5 signs shaping the future of contract services

10.04.26 Articles

DCAT Week never fails to surface what’s really going on in the industry. Below, Andrew Mears discusses five key themes that will shape the future of contract services for the biopharma space.

1. Reshaping investment – the groundwork in being laid

    Investment conditions are improving, if cautiously. With $190 billion in disclosed deal value reported by Bain, and 41% of PE fund managers positioning dry powder for deployment (BDO, 2025), the impact for contract services in 2026 is a more active pipeline of carveouts, platform builds, and buy-and-build strategies.

    Those who can demonstrate repeatable execution, scalable platforms, and credible post-deal integration will be prioritised, with talent playing a defining role. Geopolitical complexity means consistent deal activity is likely to emerge in the latter half of 2026 and early 2027, but the groundwork is being laid now.

    2. Supply chain resilience is changing buying behaviour

    When it comes to choosing a provider, the question has shifted from “do you have the capability?” to “can you guarantee continuity when the world gets messy?” Geographic diversification, dual sourcing, and near-sourcing, particularly in biologics and sterile formats, are now core considerations, with resilience planning moving earlier into the value chain.

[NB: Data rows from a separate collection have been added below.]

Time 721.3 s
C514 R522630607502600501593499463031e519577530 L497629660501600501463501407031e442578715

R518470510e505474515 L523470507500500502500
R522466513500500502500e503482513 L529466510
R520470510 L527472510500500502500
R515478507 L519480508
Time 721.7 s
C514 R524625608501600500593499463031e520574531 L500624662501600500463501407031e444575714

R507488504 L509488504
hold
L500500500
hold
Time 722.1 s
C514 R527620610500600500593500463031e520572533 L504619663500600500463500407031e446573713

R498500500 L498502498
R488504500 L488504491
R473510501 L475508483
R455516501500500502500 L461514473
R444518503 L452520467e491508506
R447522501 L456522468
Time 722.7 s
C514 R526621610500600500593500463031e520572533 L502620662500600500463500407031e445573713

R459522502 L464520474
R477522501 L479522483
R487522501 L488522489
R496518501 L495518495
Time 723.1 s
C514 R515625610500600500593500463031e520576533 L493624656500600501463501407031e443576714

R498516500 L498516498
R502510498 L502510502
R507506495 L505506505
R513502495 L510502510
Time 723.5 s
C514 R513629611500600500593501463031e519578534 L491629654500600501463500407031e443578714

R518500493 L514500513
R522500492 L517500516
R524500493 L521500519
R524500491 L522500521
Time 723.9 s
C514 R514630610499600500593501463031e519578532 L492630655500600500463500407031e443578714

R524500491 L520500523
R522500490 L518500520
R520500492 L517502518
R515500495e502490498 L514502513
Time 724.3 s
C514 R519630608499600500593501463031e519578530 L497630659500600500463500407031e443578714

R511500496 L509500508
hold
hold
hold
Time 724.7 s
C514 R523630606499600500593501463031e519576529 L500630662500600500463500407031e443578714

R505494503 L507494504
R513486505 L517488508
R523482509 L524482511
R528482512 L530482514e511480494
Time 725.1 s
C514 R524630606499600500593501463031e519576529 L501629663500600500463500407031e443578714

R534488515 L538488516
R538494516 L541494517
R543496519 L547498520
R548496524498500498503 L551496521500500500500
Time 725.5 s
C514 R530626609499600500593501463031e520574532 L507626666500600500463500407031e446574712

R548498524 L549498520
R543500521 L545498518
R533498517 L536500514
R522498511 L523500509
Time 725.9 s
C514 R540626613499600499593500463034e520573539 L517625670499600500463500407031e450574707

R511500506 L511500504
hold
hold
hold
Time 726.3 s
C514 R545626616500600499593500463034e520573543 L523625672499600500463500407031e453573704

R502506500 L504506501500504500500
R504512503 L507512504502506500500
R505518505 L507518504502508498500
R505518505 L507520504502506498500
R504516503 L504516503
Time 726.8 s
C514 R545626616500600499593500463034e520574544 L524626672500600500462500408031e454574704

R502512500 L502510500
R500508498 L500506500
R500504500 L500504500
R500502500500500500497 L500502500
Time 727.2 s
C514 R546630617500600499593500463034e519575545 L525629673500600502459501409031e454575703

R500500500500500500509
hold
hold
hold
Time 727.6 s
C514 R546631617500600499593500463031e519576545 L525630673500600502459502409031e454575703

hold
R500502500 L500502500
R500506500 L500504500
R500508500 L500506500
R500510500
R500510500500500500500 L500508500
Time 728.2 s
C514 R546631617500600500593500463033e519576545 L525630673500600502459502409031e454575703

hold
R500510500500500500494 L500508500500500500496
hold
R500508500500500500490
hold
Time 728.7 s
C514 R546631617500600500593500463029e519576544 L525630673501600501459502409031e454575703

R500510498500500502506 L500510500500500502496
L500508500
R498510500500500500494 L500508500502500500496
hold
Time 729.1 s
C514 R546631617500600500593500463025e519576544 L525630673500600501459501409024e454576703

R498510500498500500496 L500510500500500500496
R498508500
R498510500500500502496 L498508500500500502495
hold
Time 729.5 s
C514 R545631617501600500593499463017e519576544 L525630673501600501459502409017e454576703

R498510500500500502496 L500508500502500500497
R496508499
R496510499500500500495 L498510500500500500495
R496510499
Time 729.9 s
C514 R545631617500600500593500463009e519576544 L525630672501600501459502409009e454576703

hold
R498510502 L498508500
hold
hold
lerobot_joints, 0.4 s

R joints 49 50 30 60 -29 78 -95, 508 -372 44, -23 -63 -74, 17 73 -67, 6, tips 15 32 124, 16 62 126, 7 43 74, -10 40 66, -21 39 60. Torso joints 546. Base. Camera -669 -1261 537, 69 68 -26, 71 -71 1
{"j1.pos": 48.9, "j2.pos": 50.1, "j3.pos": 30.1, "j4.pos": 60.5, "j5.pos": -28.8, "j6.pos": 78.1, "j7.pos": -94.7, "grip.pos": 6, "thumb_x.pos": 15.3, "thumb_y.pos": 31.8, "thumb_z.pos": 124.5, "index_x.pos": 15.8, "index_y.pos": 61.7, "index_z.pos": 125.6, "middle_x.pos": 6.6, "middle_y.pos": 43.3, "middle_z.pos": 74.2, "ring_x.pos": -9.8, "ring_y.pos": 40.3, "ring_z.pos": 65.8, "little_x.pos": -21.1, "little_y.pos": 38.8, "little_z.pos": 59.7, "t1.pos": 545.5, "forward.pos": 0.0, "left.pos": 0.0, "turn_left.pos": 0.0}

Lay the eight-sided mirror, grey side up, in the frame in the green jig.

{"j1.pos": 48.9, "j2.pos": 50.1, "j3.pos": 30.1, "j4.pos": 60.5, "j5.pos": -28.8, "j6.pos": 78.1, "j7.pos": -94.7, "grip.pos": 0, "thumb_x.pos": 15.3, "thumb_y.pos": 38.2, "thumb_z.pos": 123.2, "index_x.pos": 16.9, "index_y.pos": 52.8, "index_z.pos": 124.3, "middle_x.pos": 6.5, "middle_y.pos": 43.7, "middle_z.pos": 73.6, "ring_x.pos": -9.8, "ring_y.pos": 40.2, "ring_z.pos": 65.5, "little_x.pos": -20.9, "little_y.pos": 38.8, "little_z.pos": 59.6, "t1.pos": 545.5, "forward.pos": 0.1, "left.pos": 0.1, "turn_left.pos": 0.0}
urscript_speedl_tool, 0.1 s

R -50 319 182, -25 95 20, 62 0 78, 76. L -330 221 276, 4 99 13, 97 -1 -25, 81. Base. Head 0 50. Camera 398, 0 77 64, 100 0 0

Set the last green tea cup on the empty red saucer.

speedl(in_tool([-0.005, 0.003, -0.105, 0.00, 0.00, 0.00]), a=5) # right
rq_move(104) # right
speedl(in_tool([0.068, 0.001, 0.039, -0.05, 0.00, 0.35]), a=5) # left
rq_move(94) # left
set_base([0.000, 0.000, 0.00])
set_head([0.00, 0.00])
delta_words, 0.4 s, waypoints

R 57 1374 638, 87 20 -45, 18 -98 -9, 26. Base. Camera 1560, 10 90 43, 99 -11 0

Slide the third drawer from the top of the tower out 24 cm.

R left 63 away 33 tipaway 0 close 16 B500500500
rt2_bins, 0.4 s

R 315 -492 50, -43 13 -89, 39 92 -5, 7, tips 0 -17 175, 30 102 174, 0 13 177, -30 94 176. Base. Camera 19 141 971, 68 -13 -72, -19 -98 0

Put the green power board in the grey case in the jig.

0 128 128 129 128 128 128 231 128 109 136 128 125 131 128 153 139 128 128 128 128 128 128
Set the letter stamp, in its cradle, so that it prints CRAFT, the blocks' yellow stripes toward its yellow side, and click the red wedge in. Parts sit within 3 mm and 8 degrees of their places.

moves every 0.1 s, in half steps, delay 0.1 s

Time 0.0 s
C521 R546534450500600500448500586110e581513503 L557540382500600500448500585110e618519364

    Long-term delivery assurance is overtaking cost as the primary decision driver, pushing CDMOs to invest in capacity, quality systems, and network redundancy. The winners will be those who can prove reliability without sacrificing competitiveness, though with onshoring and capacity builds accelerating, sourcing the human capital to support it all remains the defining challenge of 2026.

    3. Selection criteria are changing

    With 70% of pharma companies anticipating moderate to significant capacity constraints (Simon-Kucher, 2025), demand is clear. But how sponsors choose their partners has evolved.

    Selection now blends technical capability with operational fit, trading off between speed, flexibility, communication, and reliability. It’s no longer a cost decision; it’s a risk decision.

    Sponsors want partners who reduce handoffs, shorten timelines, and scale predictably. The growing checklist: ESG, AI readiness, cybersecurity, adds further complexity. As does a key nuance: the right CDMO for an early-stage asset isn’t necessarily the right one for commercial launch. Those who know their strengths and execute with precision will build the trust that wins.

    4. Rise of integrated partnerships

    End-to-end and single-partner propositions are gaining real traction, as pharma companies look to reduce risk and improve efficiency across the product lifecycle. But integration doesn’t always mean one provider doing everything, it can mean a network working seamlessly together. For CDMOs, this demands clarity on boundaries: what they control, what is partner-led, and how quality and governance are managed across those handoffs.

    API suppliers are expanding into adjacent services like regulatory support and formulation, and for contract services broadly, there is a significant opportunity to be the connective tissue of the product lifecycle through strong tech transfer, QA,QC, and supply chain analytics.

    5. Talent market is evolving, and so are hiring strategies

    Investors and CDMOs are prioritising real operators. Those who have delivered results, not just articulated strategy. Business Development hiring is picking up as the market improves and expectations evolve. But top talent isn’t suddenly available because the market has been tough. In fact, we’ve seen that high performers stay put to maximise their roles and are now more selective than ever.

    Operational demand across CMC, quality, and supply chain continues to grow with expanding capacity, and AI is evolving roles rather than eliminating them. The next 18 months will bring continued restructuring and a sharper focus on aligning talent to strategy – adding capability in some areas, removing it in others. Those hiring reactively and perhaps hiring too quickly, will likely pay more than if they had taken the time to get it right up front.

    Final Thoughts

    DCAT 2026 leaves us with a clearer sense of where the market is heading, and what it will take to lead in it. Capital is returning, but selectively. Supply chains are being built around resilience, not just efficiency. Partner selection has become a strategic risk decision. Integration is the new competitive advantage. And talent, as ever, remains the thread that runs through it all.